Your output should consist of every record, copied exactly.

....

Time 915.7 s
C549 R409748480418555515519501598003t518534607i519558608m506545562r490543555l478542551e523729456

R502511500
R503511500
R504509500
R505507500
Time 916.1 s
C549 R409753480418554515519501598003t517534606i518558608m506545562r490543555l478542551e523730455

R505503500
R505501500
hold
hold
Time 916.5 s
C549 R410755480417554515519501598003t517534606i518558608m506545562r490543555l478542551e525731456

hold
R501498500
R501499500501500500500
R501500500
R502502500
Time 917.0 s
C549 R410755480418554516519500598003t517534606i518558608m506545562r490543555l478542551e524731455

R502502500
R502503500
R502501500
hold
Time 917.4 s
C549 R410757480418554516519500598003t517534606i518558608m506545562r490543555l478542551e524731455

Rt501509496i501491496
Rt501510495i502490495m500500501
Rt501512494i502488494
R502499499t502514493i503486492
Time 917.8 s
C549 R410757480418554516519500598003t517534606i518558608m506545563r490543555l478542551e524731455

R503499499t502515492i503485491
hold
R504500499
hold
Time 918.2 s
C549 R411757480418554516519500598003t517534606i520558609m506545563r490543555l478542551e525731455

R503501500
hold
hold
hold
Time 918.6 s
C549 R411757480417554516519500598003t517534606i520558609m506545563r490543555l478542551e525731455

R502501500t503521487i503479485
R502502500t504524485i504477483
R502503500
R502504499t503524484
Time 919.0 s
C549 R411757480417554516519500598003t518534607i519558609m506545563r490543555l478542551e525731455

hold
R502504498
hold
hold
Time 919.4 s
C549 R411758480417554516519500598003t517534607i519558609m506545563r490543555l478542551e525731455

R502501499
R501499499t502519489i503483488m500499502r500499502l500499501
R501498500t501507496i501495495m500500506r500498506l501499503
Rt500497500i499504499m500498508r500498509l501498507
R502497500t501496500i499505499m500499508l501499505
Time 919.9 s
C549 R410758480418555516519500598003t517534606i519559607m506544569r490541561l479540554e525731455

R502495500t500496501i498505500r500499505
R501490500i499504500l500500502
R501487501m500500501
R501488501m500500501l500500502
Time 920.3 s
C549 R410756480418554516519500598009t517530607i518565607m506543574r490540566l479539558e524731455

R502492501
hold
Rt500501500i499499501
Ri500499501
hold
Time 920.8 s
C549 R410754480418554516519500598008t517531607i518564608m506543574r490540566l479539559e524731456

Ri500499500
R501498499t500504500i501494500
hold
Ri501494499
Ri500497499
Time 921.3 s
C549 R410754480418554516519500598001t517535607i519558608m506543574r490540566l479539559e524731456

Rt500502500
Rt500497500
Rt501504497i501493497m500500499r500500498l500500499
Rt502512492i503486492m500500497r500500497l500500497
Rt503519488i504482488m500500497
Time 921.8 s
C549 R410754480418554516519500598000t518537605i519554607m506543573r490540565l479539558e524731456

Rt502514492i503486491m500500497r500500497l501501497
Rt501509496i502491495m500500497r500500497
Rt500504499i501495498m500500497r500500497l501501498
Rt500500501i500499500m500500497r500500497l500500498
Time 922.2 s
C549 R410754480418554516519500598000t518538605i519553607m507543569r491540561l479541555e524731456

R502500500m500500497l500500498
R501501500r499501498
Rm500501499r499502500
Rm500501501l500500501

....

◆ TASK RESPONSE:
Time 915.7 s
C549 R409748480418555515519501598003t518534607i519558608m506545562r490543555l478542551e523729456

R502511500
R503511500
R504509500
R505507500
Time 916.1 s
C549 R409753480418554515519501598003t517534606i518558608m506545562r490543555l478542551e523730455

R505503500
R505501500
hold
hold
Time 916.5 s
C549 R410755480417554515519501598003t517534606i518558608m506545562r490543555l478542551e525731456

hold
R501498500
R501499500501500500500
R501500500
R502502500
Time 917.0 s
C549 R410755480418554516519500598003t517534606i518558608m506545562r490543555l478542551e524731455

R502502500
R502503500
R502501500
hold
Time 917.4 s
C549 R410757480418554516519500598003t517534606i518558608m506545562r490543555l478542551e524731455

Rt501509496i501491496
Rt501510495i502490495m500500501
Rt501512494i502488494
R502499499t502514493i503486492
Time 917.8 s
C549 R410757480418554516519500598003t517534606i518558608m506545563r490543555l478542551e524731455

R503499499t502515492i503485491
hold
R504500499
hold
Time 918.2 s
C549 R411757480418554516519500598003t517534606i520558609m506545563r490543555l478542551e525731455

R503501500
hold
hold
hold
Time 918.6 s
C549 R411757480417554516519500598003t517534606i520558609m506545563r490543555l478542551e525731455

R502501500t503521487i503479485
R502502500t504524485i504477483
R502503500
R502504499t503524484
Time 919.0 s
C549 R411757480417554516519500598003t518534607i519558609m506545563r490543555l478542551e525731455

hold
R502504498
hold
hold
Time 919.4 s
C549 R411758480417554516519500598003t517534607i519558609m506545563r490543555l478542551e525731455

R502501499
R501499499t502519489i503483488m500499502r500499502l500499501
R501498500t501507496i501495495m500500506r500498506l501499503
Rt500497500i499504499m500498508r500498509l501498507
R502497500t501496500i499505499m500499508l501499505
Time 919.9 s
C549 R410758480418555516519500598003t517534606i519559607m506544569r490541561l479540554e525731455

R502495500t500496501i498505500r500499505
R501490500i499504500l500500502
R501487501m500500501
R501488501m500500501l500500502
Time 920.3 s
C549 R410756480418554516519500598009t517530607i518565607m506543574r490540566l479539558e524731455

R502492501
hold
Rt500501500i499499501
Ri500499501
hold
Time 920.8 s
C549 R410754480418554516519500598008t517531607i518564608m506543574r490540566l479539559e524731456

Ri500499500
R501498499t500504500i501494500
hold
Ri501494499
Ri500497499
Time 921.3 s
C549 R410754480418554516519500598001t517535607i519558608m506543574r490540566l479539559e524731456

Rt500502500
Rt500497500
Rt501504497i501493497m500500499r500500498l500500499
Rt502512492i503486492m500500497r500500497l500500497
Rt503519488i504482488m500500497
Time 921.8 s
C549 R410754480418554516519500598000t518537605i519554607m506543573r490540565l479539558e524731456

Rt502514492i503486491m500500497r500500497l501501497
Rt501509496i502491495m500500497r500500497
Rt500504499i501495498m500500497r500500497l501501498
Rt500500501i500499500m500500497r500500497l500500498
Time 922.2 s
C549 R410754480418554516519500598000t518538605i519553607m507543569r491540561l479541555e524731456

R502500500m500500497l500500498
R501501500r499501498
Rm500501499r499502500
Rm500501501l500500501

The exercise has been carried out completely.